Cellule spia, per predire la gravità del Covid
Tra chi lo considera una semplice influenza e chi invece lo teme, il Covid ha dimostrato di avere ben più di una faccia. Asintomatico in alcuni casi, devastante in molti altri. Oggi con un test per nulla invasivo è possibile predire quali danni potrà produrre nell’organismo “ospite”. Si tratta di un test che misura la presenza nel sangue di cellule “spia” del danno vascolare, in questo modo è possibile individuare in anticipo i pazienti più a rischio di sviluppare forme gravi di Covid-19. Questo straordinario risultato è possibile grazie ad uno studio che in gran parte parla italiano, condotto dell‘Ospedale Sacco di Milano e dell’Istituto Europeo di Oncologia.
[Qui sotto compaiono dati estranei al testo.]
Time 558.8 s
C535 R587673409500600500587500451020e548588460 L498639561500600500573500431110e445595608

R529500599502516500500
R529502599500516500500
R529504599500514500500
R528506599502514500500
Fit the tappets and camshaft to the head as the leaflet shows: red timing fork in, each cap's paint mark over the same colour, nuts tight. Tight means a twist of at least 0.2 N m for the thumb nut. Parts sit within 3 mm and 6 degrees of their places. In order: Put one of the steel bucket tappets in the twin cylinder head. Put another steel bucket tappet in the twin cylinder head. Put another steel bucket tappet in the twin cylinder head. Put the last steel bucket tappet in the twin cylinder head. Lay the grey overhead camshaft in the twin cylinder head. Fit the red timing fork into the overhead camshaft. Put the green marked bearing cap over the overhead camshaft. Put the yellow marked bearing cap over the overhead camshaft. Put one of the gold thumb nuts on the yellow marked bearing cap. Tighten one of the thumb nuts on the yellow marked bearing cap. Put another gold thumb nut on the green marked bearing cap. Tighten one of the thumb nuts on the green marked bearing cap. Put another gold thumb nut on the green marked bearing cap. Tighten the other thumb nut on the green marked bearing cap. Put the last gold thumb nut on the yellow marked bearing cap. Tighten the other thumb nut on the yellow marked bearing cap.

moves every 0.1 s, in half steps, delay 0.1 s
I risultati preliminari sono stati presentati al convegno digitale “Real-Time Monitoring of Endothelial damage during Covid-19. Why is it needed?”, organizzato dalla Fondazione Internazionale Menarini.
COMPLICANZE VASCOLARI
Secondo Massimo Galli, responsabile Malattie Infettive dell’Ospedale Sacco, ci sono le complicanze vascolari e trombotiche tra le cause più importati della mortalità da Covid. Complicanze che fino ad oggi erano molto difficili da prevedere. Ed è proprio su questo aspetto che si è concentrato lo studio, condotto su 17 pazienti, per esaminare il ruolo delle cellule endoteliali che rivestono le pareti dei vasi sanguigni e del cuore. Se danneggiate dall’infezione da Sars-Cov-2, cellule dell’endotelio, infatti, si sfaldano, vengono rilasciate nel sangue e diventano causa di complicanze trombotiche. La buona notizia, però, è che queste cellule endoteliali circolanti (CEC), sono un potenziale nuovo marker della gravità del Covid-19, perché rappresentano una spia del danno vascolare causato dal virus.
BIOMARKER
Quello che gli esperto hanno visto è che la quantità delle CEC è legata alla gravità della malattia. Agostino Riva, infettivologo del Sacco, coordinatore dello studio è certo che misurarne la presenza grazie a un semplice test del sangue, può costituire un bio-marcatore per la scelta di cure in grado di ridurre complicanze fatali. I nuovi dati confermano l’ipotesi che il Covid-19, nelle sue forme gravi, sia una patologia endoteliale ancor più che polmonare. «I danni alla microcircolazione – conclude Gaetano Santulli, dell’Albert Einstein College of Medicine di New York – possono indurre trombosi e coagulazione intravascolare. Oltre a fornire una solida spiegazione fisiopatologica delle manifestazioni sistemiche osservate nei pazienti Covid-19, gli effetti sull’endotelio possono guidarci nel disegno di nuove strategie terapeutiche».